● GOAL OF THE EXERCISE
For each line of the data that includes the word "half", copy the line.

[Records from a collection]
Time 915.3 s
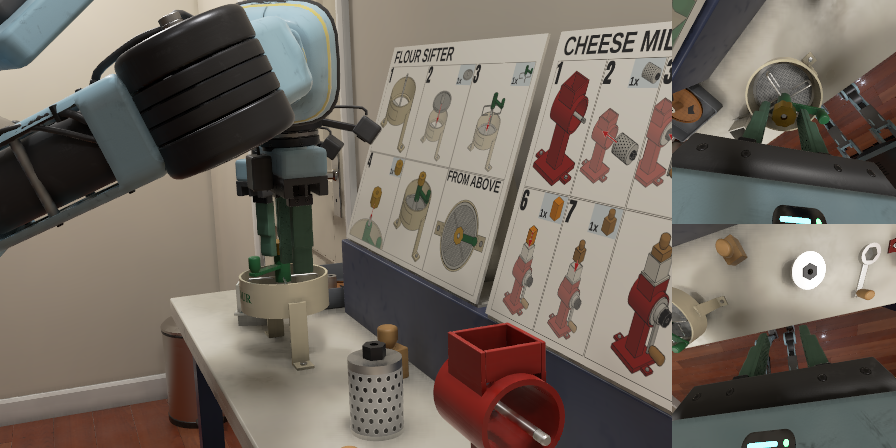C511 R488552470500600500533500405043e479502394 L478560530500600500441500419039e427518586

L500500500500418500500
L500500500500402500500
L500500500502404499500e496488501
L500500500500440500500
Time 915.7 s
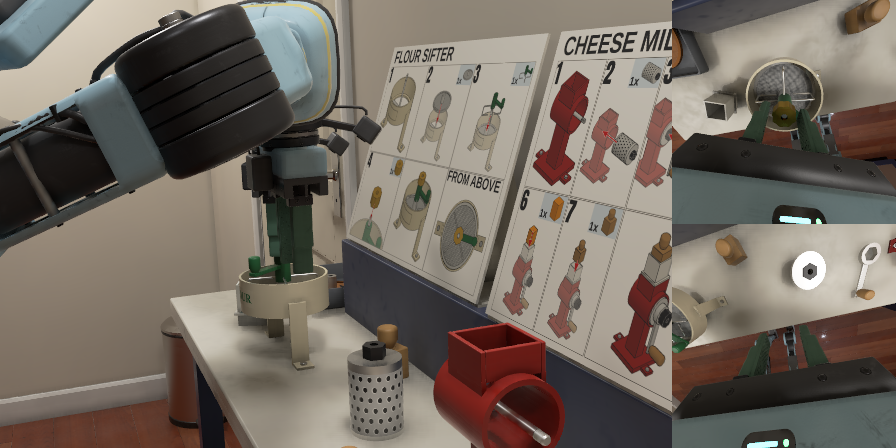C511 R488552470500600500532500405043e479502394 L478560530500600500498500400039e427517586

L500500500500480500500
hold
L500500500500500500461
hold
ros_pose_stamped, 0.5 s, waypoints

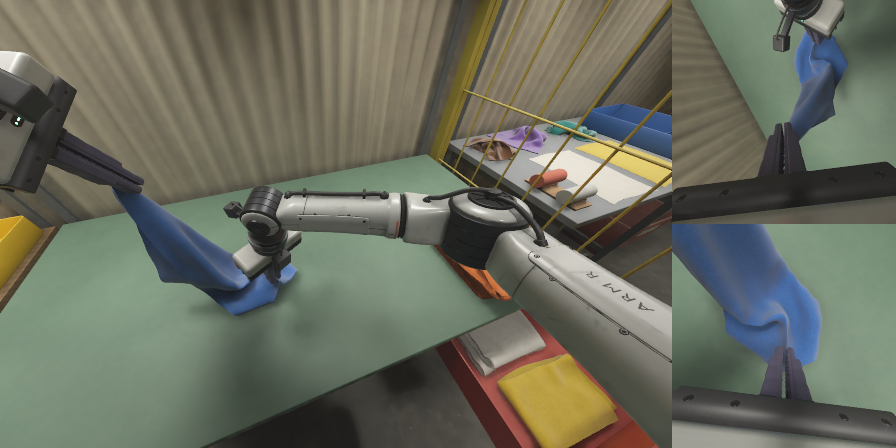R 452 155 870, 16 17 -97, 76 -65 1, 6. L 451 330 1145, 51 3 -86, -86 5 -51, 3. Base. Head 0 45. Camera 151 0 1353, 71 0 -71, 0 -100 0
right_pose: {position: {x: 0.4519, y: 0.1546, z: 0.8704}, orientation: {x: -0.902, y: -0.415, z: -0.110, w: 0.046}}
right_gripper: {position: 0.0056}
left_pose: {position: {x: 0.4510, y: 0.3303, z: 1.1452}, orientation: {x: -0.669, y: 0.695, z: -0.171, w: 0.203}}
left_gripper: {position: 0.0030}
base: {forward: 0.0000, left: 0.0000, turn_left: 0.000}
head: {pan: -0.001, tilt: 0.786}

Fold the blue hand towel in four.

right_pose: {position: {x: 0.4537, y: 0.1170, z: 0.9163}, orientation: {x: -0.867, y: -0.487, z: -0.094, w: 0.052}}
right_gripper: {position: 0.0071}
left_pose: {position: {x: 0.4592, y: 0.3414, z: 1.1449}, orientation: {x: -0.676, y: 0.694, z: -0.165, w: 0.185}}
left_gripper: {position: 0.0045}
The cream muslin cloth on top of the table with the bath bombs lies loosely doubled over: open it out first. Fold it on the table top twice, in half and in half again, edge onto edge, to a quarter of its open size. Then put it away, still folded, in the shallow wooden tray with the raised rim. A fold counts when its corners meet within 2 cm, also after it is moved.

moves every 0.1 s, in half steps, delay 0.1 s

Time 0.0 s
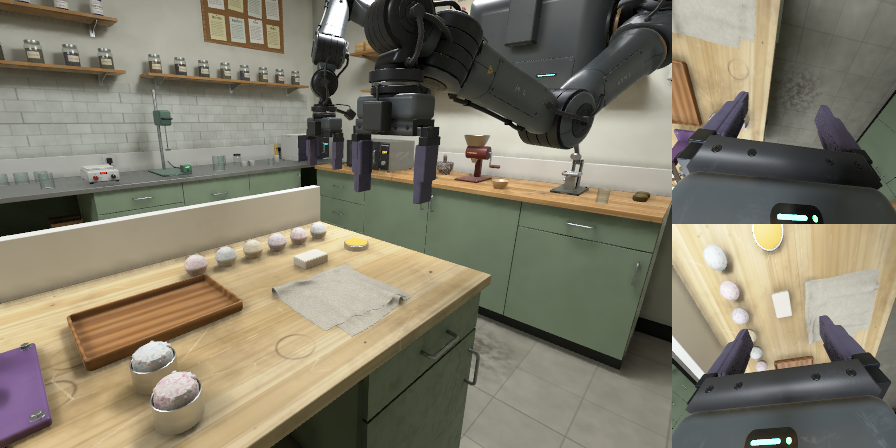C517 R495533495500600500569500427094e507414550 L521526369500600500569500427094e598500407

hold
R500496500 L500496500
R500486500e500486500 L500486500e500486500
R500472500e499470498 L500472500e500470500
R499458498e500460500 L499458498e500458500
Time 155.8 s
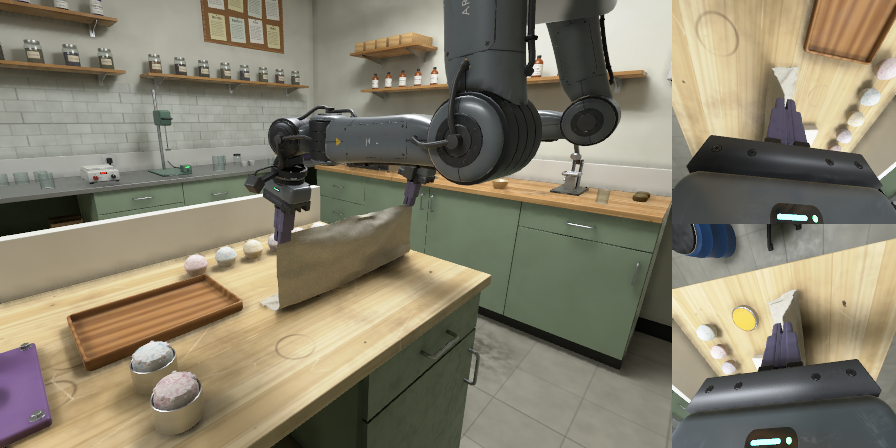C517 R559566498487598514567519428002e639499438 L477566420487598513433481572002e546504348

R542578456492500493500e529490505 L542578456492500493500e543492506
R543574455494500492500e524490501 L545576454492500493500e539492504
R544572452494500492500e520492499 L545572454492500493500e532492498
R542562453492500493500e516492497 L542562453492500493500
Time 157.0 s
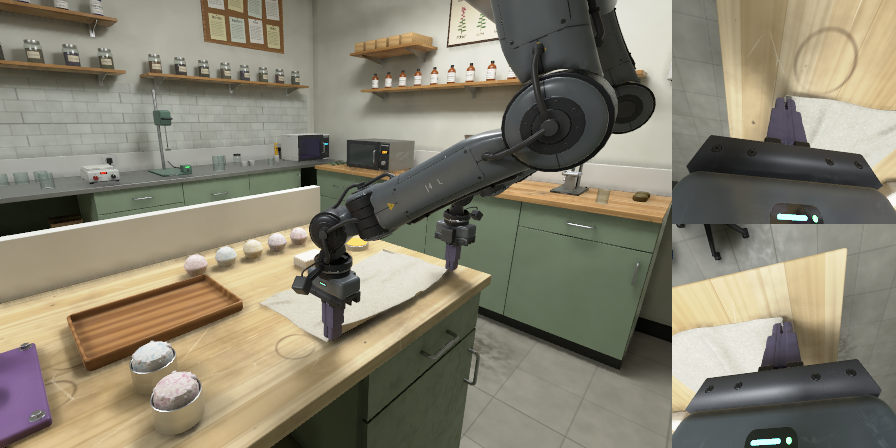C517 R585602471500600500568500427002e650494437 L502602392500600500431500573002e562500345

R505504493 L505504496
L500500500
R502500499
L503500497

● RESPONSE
The cream muslin cloth on top of the table with the bath bombs lies loosely doubled over: open it out first. Fold it on the table top twice, in half and in half again, edge onto edge, to a quarter of its open size. Then put it away, still folded, in the shallow wooden tray with the raised rim. A fold counts when its corners meet within 2 cm, also after it is moved.
moves every 0.1 s, in half steps, delay 0.1 s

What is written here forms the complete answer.